1 files changed, 59 insertions, 66 deletions

diff --git a/mathcomp/ssreflect/order.v b/mathcomp/ssreflect/order.v
index 385a9aa..5c8f251 100644
--- a/mathcomp/ssreflect/order.v
+++ b/mathcomp/ssreflect/order.v
@@ -298,10 +298,11 @@ From mathcomp Require Import path fintype tuple bigop finset div prime.
 (* - totalOrderMixin == on a distrLatticeType T, totality of the order of T   *)
 (*                    := total (<=%O : rel T)                                 *)
 (*                   (can build: orderType)                                   *)
-(*    NB: this mixin is kept separate from totalPOrderMixin (even though it   *)
-(*        is convertible to it), in order to avoid ambiguous coercion paths.  *)
+(*    NB: the above three mixins are kept separate from each other (even      *)
+(*        though they are convertible), in order to avoid ambiguous coercion  *)
+(*        paths.                                                              *)
 (*                                                                            *)
-(* - distrLatticeMixin == on a porderType T, takes meet, join                 *)
+(* - distrLatticeMixin == on a latticeType T, takes meet, join                *)
 (*                   commutativity and associativity of meet and join         *)
 (*                   idempotence of meet and some De Morgan laws              *)
 (*                   (can build: distrLatticeType)                            *)
@@ -320,37 +321,51 @@ From mathcomp Require Import path fintype tuple bigop finset div prime.
 (* - IsoLatticeMixin creates a distrLatticeMixin from an ordered structure    *)
 (*   isomorphism (i.e., cancel f f', cancel f' f, {mono f : x y / x <= y})    *)
 (*                                                                            *)
+(* List of "big pack" notations:                                              *)
+(* - DistrLatticeOfChoiceType builds a distrLatticeType from a choiceType and *)
+(*   a meetJoinMixin.                                                         *)
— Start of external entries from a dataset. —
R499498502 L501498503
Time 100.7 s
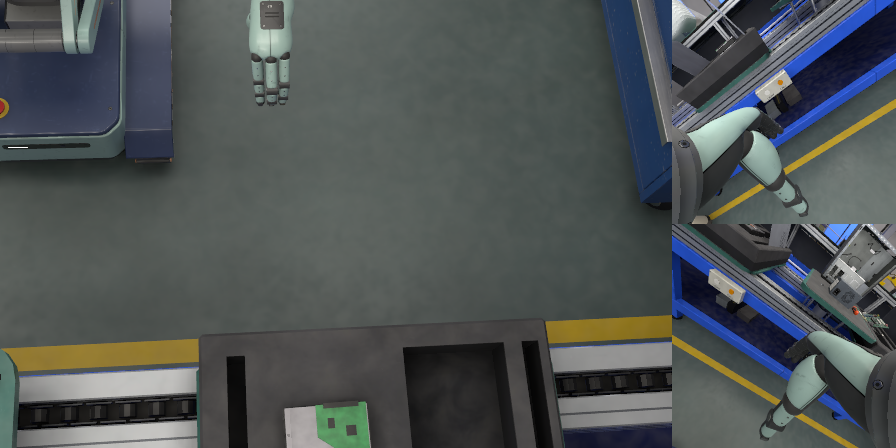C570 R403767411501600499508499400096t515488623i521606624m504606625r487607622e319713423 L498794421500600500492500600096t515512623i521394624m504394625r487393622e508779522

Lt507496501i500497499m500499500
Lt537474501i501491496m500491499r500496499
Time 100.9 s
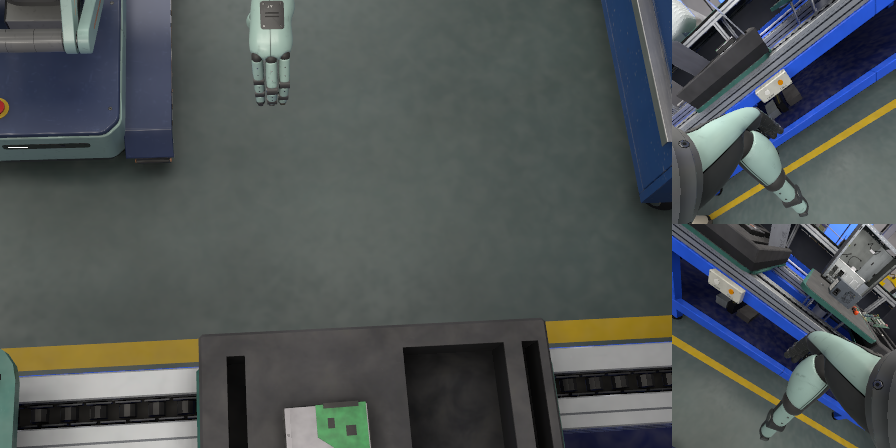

+(* - OrderOfChoiceType builds an orderType from a choiceType, and a           *)
+(*   leOrderMixin or a ltOrderMixin.                                          *)
+(* - OrderOfPOrder builds an orderType from a porderType and a                *)
+(*   totalPOrderMixin.                                                        *)
+(* - OrderOfLattice builds an orderType from a latticeType and a              *)
+(*   totalLatticeMixin.                                                       *)
+(* NB: These big pack notations should be used only to construct instances on *)
+(*     the fly, e.g., in the middle of a proof, and should not be used to     *)
+(*     declare canonical instances. See field/algebraics_fundamentals.v for   *)
+(*     an example usage.                                                      *)
+(*                                                                            *)
 (* We provide the following canonical instances of ordered types              *)
 (* - all possible structures on bool                                          *)
-(* - porderType, distrLatticeType, orderType and bDistrLatticeType on nat for *)
-(*   the leq order                                                            *)
-(* - porderType, distrLatticeType, bDistrLatticeType, cbDistrLatticeType,     *)
-(*   ctbDistrLatticeType on nat for the dvdn order, where meet and join       *)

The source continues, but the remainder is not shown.